Dear myself,
Do you remember this one time you were in 12th grade and you wrote down all the things you hated about yourself? Including your underarms. When I come to think about all my positive attributes, it’s sad I think of all the things that people have complimented me on. I remember it was just 7 days into masters and so many people from my class wrote “confident” and “bold” on my back. People who didn’t even know you, hadn’t even talked to you by then. That still continues to be the best self-esteem booster of my life. The fact that people who didn’t even know you, made that impression of you. OMG, they called you confident! I had been underconfident inside me, my whole life and for me to receive all that was definitely overwhelming.
Now when I think about it, I feel like I am enough. There are so many things that I really love about myself that if I were someone else, I would keep me like a precious object. I like just how empathetic I can be sometimes and avoid conflicts when I can see things from others’ perspectives. I like how expressive I can be at times and the power that this language has given me to express. I like that sometimes I can be absolutely upfront and I have the capability of being that person. I like that I can be assertive in groups and I can express freely whatever I want. I also like that I am able to provide a safe space to a lot of people around me and I can bring multiplicity of perspective on things. I like that sometimes I can let go of things and not make a fuss out of it, in order to protect relationships. I like that I can make others happy by being the jolly funny person that I am. I like that I can talk confidently with others. I like that I can have meaningful conversations with everyone and anyone. I like that I am woke and flexible with my thoughts. I like that I am very non-judgmental with people. I like that I am also an activist when it comes to mental health. I am opinionated. I also kinda like my researcher side.

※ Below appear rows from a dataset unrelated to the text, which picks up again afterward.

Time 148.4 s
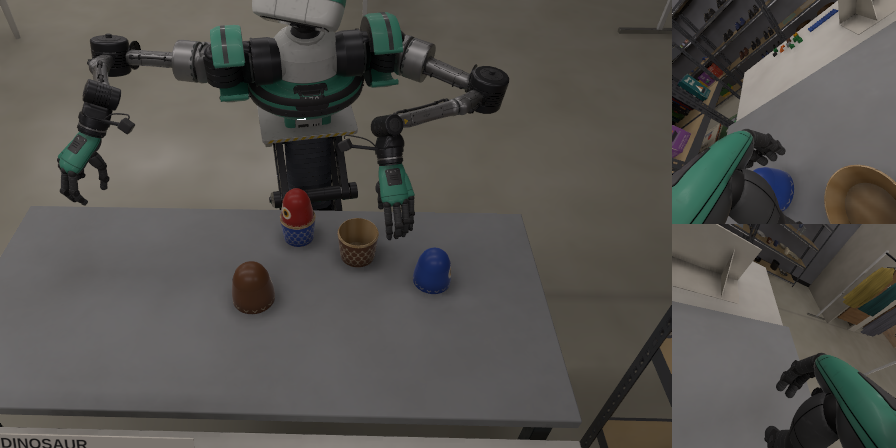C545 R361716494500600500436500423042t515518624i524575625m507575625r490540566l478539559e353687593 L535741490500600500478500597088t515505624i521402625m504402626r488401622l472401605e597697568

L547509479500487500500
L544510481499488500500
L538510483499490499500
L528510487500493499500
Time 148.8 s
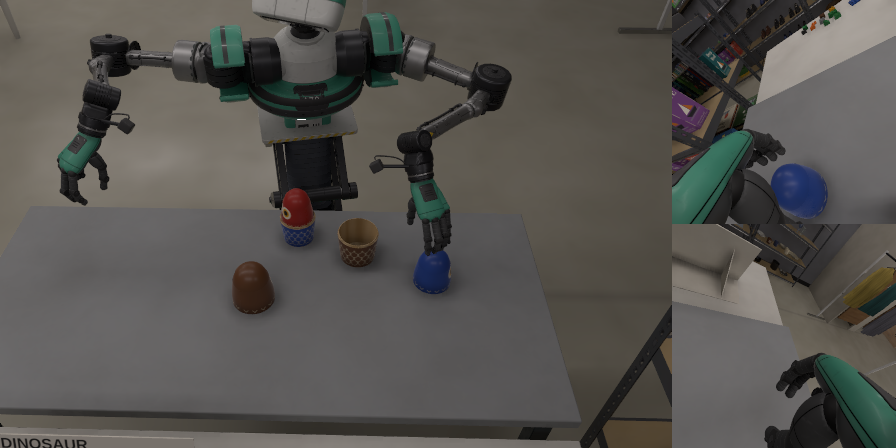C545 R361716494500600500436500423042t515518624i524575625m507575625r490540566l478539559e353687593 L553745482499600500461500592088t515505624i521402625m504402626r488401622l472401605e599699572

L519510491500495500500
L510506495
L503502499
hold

I also like just how emotional I am and that I have the capacity to stand up to my emotions and be true to myself because I am not a coward. I like that I have the capacity to love people even if it doesn’t get reciprocated not because I try to not have expectations but, because it comes so naturally. I like my taste in music and my relationship with it. I like my passion about singing even if I am not pursuing it at the moment. I like that I can think and introspect and reflect. I hope you find this letter when the universe makes you feel small because you aren’t small.
It’s so wonderful that the same god who made mountains and galaxies, made you too because it thought the world needed one of you too.